Хотя – что значит «поверила»? Она ни во что не верила. Она следовала за данными. Данные говорили: здесь есть что-то необъяснимое. Данные требовали объяснения.
Просто объяснение могло оказаться… большим.
Елена вспомнила свой первый урок в аспирантуре. Профессор Козлов – старый, ехидный, с бородой как у Деда Мороза – говорил им: «Наука – это искусство задавать вопросы, на которые можно ответить. Не „зачем мы существуем" – это для философов. А „как работает фотосинтез" – это для нас. Задавайте правильные вопросы, и мир раскроет вам свои секреты».
Какой вопрос был правильным здесь?
Не «есть ли что-то вокруг Солнца» – это было неправильным вопросом, на него нельзя ответить прямо. Но «почему солнечный ветер демонстрирует регулярный паттерн» – это был правильный вопрос. На него можно было ответить данными, экспериментами, наблюдениями.
Ответ мог быть скучным: неизвестный физический эффект, который мы раньше не замечали. Какая-нибудь резонансная структура в магнитном поле Солнца, которую предстоит изучить и описать.
Но ответ мог быть… другим.
Елена повернула голову к окну. Солнце только что скрылось за корпусом станции, и космос был чёрным, бездонным, усыпанным звёздами. Где-то там – очень, очень далеко – вращалась Земля. Маленькая голубая точка, как назвал её Карл Саган. Дом.

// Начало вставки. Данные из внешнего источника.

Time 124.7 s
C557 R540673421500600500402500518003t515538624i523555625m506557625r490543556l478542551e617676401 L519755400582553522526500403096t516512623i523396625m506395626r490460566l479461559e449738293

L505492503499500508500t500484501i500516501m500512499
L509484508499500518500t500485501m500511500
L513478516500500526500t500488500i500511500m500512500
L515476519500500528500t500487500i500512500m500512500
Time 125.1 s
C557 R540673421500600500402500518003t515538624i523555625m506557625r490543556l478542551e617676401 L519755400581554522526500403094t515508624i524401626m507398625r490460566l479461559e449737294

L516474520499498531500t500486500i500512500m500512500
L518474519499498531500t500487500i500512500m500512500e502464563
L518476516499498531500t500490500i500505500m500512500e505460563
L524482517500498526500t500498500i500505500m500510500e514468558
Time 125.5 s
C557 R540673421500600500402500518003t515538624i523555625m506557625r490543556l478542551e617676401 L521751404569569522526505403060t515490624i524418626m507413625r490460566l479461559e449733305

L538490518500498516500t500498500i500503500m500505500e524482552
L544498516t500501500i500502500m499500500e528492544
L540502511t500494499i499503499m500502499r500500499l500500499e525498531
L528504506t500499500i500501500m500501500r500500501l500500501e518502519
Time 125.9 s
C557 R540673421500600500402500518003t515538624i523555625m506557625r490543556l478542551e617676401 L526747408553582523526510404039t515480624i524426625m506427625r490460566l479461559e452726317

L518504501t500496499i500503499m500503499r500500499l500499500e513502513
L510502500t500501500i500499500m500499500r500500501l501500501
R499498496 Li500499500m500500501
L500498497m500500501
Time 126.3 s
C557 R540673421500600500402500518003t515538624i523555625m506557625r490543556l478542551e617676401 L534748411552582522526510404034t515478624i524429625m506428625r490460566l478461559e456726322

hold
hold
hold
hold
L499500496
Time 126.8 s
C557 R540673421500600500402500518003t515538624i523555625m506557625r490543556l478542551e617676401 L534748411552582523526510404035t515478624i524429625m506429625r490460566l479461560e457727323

Она подумала о своей дочери. Майя. Двадцать четыре года. Журналист. Они не разговаривали по-настоящему уже три года – со свадьбы, на которую Елена не приехала. Очередной корональный выброс требовал её внимания, и она выбрала Солнце.
Как всегда.
«Если я нашла что-то важное,» – подумала Елена, – «изменит ли это что-нибудь между нами? Поймёт ли она наконец, почему я такая?»
Она знала ответ. Нет. Ничто не оправдывает отсутствующую мать. Ничто не заполняет пропасть между «я должна была быть там» и «я была здесь». Даже величайшее открытие в истории человечества.
Но, может быть…
Может быть, это открытие хотя бы придаст смысл её выбору. Всем этим годам одиночества. Всем этим ночам у экрана вместо ночей с семьёй. Всем этим жертвам, которые никто никогда не просил её приносить.
«Папа,» – подумала она, как думала иногда в моменты тишины, – «я нашла. Я нашла что-то. Ты был прав – мы не одни. Никогда не были».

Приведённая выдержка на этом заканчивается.